If you normally code in some other environment, check out our installation instructions for other platforms.
If you like what you've seen so far and want to take the next steps, check out our tutorial for writing custom rules.
You may also want to browse our reference for configuring Sourcery.
If you've got questions about the plugin, have a look at our FAQs.
Finally, if you have any feedback on this tutorial or on Sourcery, feel free to raise an issue on GitHub or just reach out by email.
Taking Refactoring Further
Here at Sourcery, we love refactoring, and I couldn't leave this code alone without trying to refactor it further.
This is as far as I could get "simplifying" the code in __main__.py
to achieve the same result:
import random
import typing
from itertools import accumulate, takewhile
from more_itertools import last
from sourcery_tutorial_introduction.playlist import Playlist
from sourcery_tutorial_introduction.tracks import Track, MAGIC_TRACKS
T = typing.TypeVar("T")
def shuffle(items: typing.Sequence[T]) -> typing.Sequence[T]:
return random.sample(items, len(items))
def create_playlist(
tracks: typing.Sequence[Track],
condition: typing.Callable[[Playlist], bool],
) -> Playlist:
"""Create the largest Playlist from `tracks` (in order) that satisfies `condition`."""
return last(
takewhile(
condition,
accumulate(
tracks,
Playlist.with_track,
initial=Playlist.empty(),
),
)
)
if __name__ == "__main__":
tracks = shuffle(list(MAGIC_TRACKS))
condition = lambda playlist: playlist.duration_seconds < 1800
result = create_playlist(tracks, condition)

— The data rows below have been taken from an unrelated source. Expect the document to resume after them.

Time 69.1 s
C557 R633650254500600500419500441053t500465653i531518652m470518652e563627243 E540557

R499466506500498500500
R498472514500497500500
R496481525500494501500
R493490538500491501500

print(result.duration_seconds)
There are a couple of principles at work here:
- dependency injection - don't hard-code values (including conditions) and don't fetch data that could be passed in
- abstraction - calculations belong on the dataclass in question
- declarative programming - avoiding imperative loops and mutations can make code easier to debug
This kind of refactoring exercise is how we figure out how Sourcery should work! If you have suggestions for refactorings, do reach out, we love to hear them.